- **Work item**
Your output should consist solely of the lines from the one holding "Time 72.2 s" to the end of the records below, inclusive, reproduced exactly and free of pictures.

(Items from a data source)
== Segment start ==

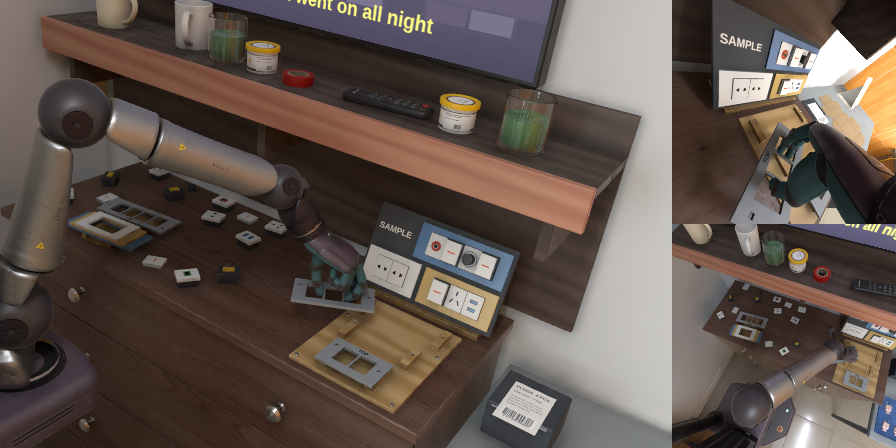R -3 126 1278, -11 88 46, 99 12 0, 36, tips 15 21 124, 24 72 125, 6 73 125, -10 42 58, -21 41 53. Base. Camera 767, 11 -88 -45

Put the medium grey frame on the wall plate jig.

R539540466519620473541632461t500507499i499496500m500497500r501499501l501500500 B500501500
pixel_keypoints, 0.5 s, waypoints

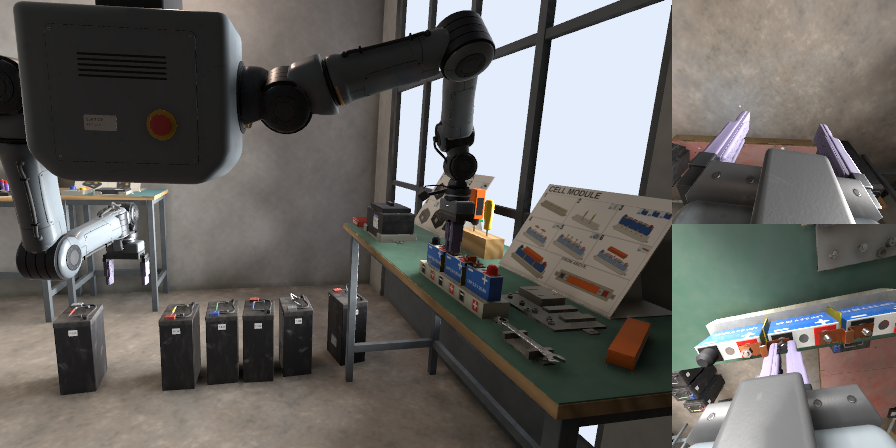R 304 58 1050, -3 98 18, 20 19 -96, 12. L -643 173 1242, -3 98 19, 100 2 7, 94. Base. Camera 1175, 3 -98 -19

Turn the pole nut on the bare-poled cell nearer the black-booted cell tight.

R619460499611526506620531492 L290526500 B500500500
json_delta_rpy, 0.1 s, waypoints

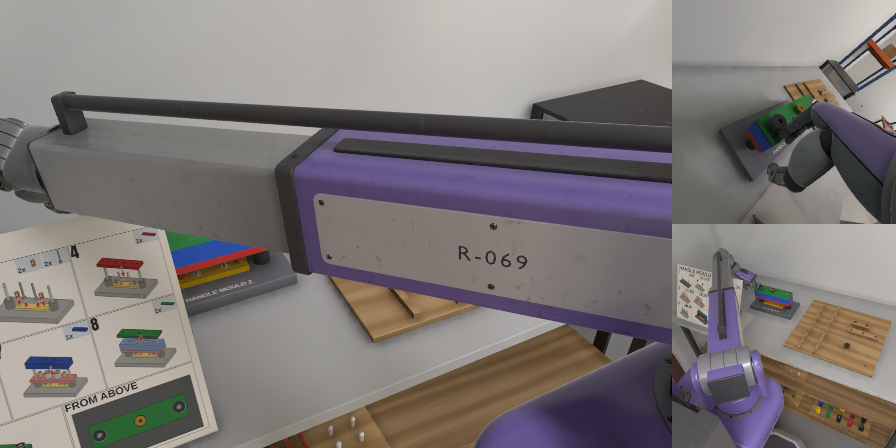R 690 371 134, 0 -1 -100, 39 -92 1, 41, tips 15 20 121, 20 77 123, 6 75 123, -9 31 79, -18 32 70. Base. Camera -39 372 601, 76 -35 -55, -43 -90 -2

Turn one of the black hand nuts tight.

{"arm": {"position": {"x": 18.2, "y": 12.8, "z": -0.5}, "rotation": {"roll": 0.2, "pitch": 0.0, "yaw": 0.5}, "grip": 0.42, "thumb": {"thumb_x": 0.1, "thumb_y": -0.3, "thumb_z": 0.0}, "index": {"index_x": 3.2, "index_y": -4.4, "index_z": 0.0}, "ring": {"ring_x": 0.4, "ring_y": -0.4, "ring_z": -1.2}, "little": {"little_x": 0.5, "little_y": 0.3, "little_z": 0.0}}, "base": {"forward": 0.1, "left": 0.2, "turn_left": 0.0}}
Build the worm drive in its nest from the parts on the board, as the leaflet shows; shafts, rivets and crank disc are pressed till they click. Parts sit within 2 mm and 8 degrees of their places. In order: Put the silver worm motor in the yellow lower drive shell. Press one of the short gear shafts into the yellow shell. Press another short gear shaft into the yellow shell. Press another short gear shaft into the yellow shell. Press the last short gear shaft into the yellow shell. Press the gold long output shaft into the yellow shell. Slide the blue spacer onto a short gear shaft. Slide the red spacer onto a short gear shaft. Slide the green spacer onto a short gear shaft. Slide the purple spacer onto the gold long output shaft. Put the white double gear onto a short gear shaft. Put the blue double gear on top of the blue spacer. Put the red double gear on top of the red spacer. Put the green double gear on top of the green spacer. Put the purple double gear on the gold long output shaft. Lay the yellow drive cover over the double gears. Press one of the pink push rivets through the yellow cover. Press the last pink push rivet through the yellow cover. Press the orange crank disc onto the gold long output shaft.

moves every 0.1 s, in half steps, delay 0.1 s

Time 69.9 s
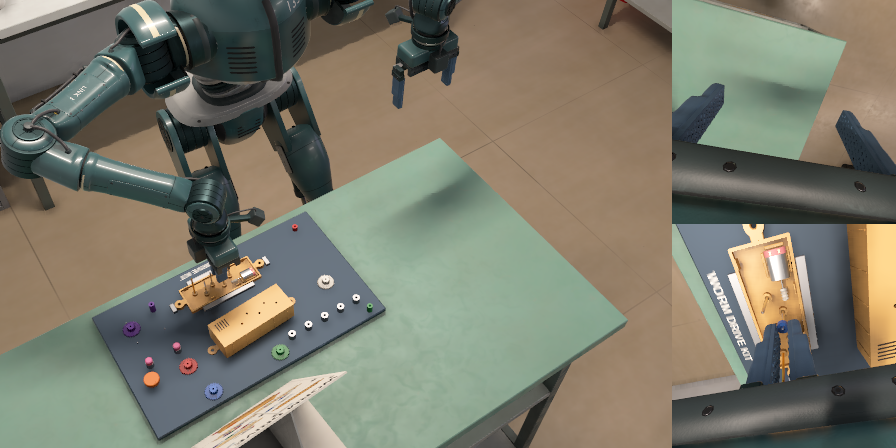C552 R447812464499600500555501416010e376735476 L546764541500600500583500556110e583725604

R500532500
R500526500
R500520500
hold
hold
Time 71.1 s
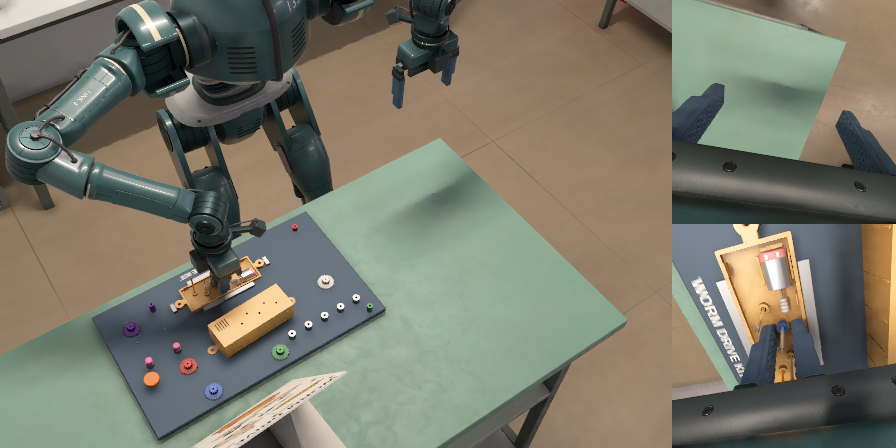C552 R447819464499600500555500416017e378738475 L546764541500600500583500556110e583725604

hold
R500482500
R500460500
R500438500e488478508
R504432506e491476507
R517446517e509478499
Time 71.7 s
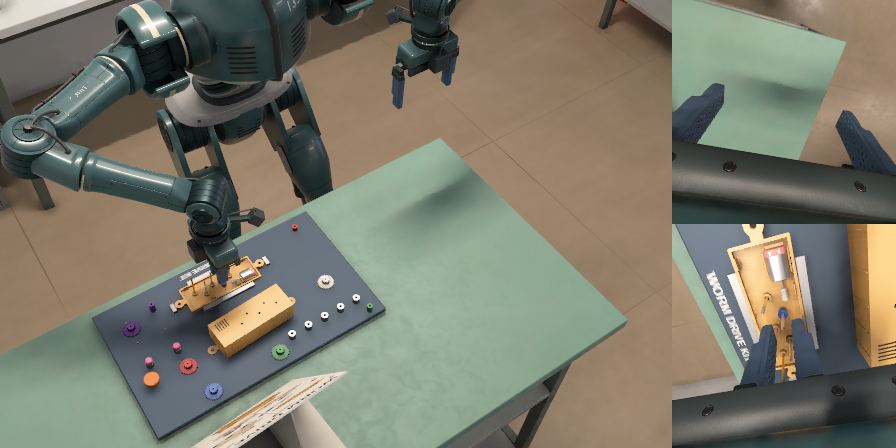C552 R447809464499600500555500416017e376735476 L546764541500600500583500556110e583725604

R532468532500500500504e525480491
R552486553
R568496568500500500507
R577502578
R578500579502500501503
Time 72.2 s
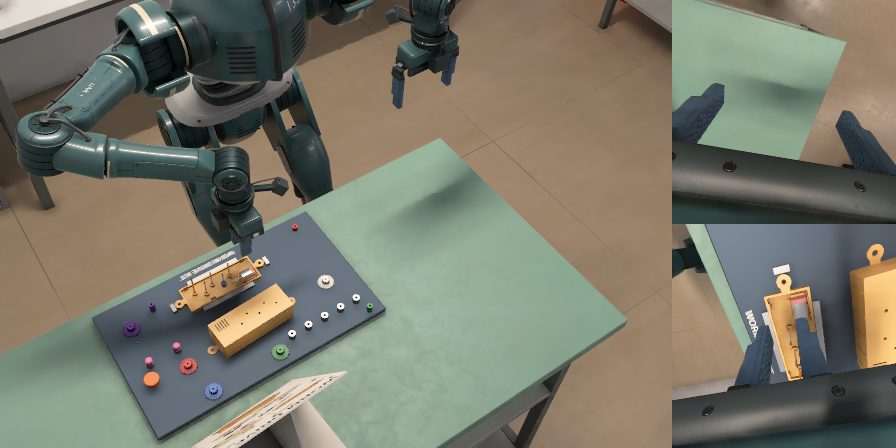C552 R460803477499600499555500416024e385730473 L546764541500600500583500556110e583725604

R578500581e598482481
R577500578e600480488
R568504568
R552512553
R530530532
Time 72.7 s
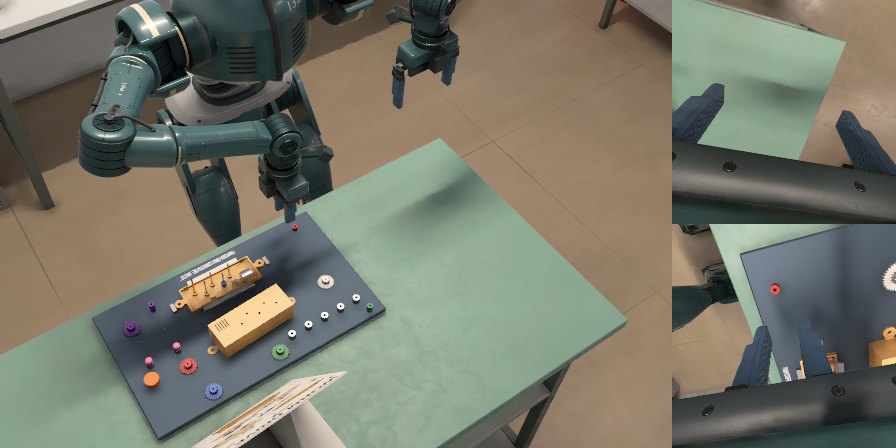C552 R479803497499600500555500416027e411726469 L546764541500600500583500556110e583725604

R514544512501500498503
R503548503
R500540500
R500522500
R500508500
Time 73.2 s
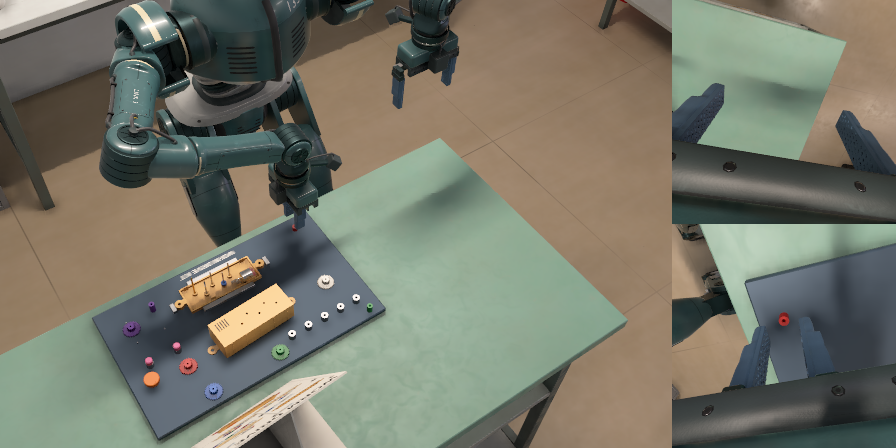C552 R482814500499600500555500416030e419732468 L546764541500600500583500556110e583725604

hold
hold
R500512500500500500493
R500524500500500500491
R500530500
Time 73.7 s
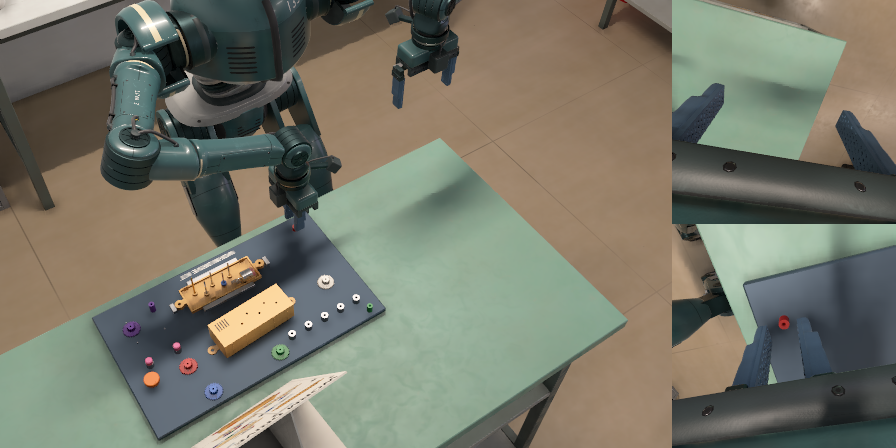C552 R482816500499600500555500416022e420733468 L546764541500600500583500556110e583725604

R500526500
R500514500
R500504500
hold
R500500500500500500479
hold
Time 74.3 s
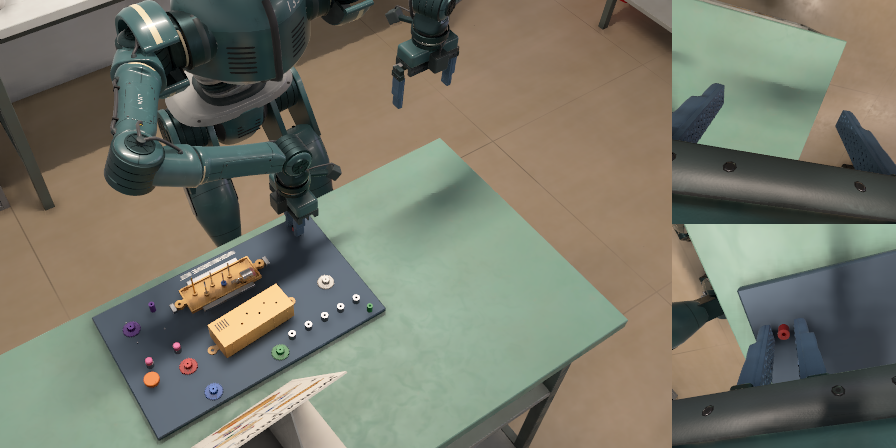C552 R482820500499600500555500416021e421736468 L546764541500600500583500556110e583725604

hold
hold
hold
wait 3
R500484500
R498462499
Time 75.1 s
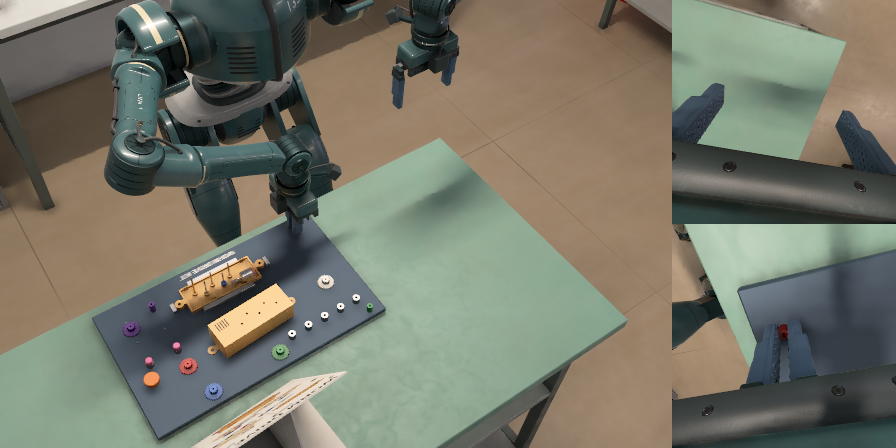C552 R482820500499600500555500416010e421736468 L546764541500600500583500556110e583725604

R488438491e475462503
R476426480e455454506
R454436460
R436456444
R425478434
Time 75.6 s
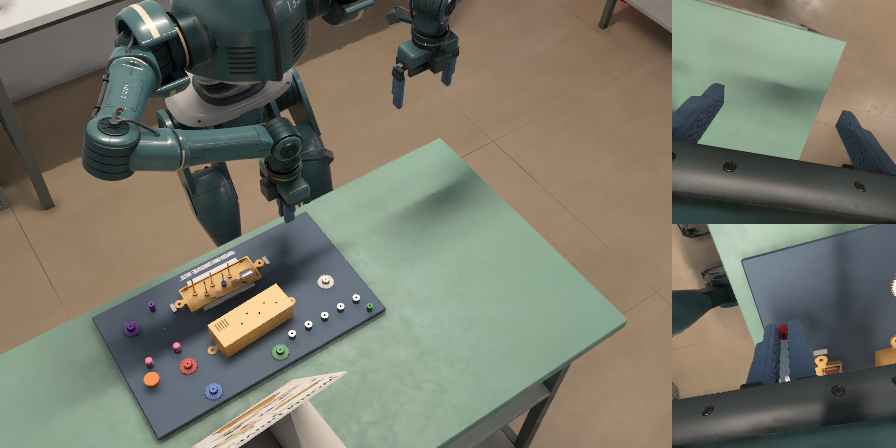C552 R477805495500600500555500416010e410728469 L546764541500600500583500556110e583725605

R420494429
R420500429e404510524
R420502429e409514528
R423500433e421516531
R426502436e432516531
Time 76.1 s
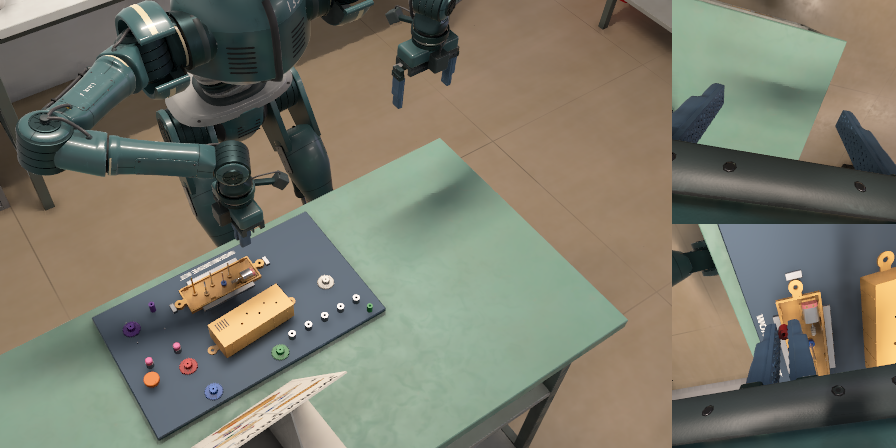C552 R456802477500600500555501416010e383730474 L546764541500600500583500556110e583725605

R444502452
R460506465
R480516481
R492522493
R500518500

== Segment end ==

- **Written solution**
Time 72.2 s
C552 R460803477499600499555500416024e385730473 L546764541500600500583500556110e583725604

R578500581e598482481
R577500578e600480488
R568504568
R552512553
R530530532
Time 72.7 s
C552 R479803497499600500555500416027e411726469 L546764541500600500583500556110e583725604

R514544512501500498503
R503548503
R500540500
R500522500
R500508500
Time 73.2 s
C552 R482814500499600500555500416030e419732468 L546764541500600500583500556110e583725604

hold
hold
R500512500500500500493
R500524500500500500491
R500530500
Time 73.7 s
C552 R482816500499600500555500416022e420733468 L546764541500600500583500556110e583725604

R500526500
R500514500
R500504500
hold
R500500500500500500479
hold
Time 74.3 s
C552 R482820500499600500555500416021e421736468 L546764541500600500583500556110e583725604

hold
hold
hold
wait 3
R500484500
R498462499
Time 75.1 s
C552 R482820500499600500555500416010e421736468 L546764541500600500583500556110e583725604

R488438491e475462503
R476426480e455454506
R454436460
R436456444
R425478434
Time 75.6 s
C552 R477805495500600500555500416010e410728469 L546764541500600500583500556110e583725605

R420494429
R420500429e404510524
R420502429e409514528
R423500433e421516531
R426502436e432516531
Time 76.1 s
C552 R456802477500600500555501416010e383730474 L546764541500600500583500556110e583725605

R444502452
R460506465
R480516481
R492522493
R500518500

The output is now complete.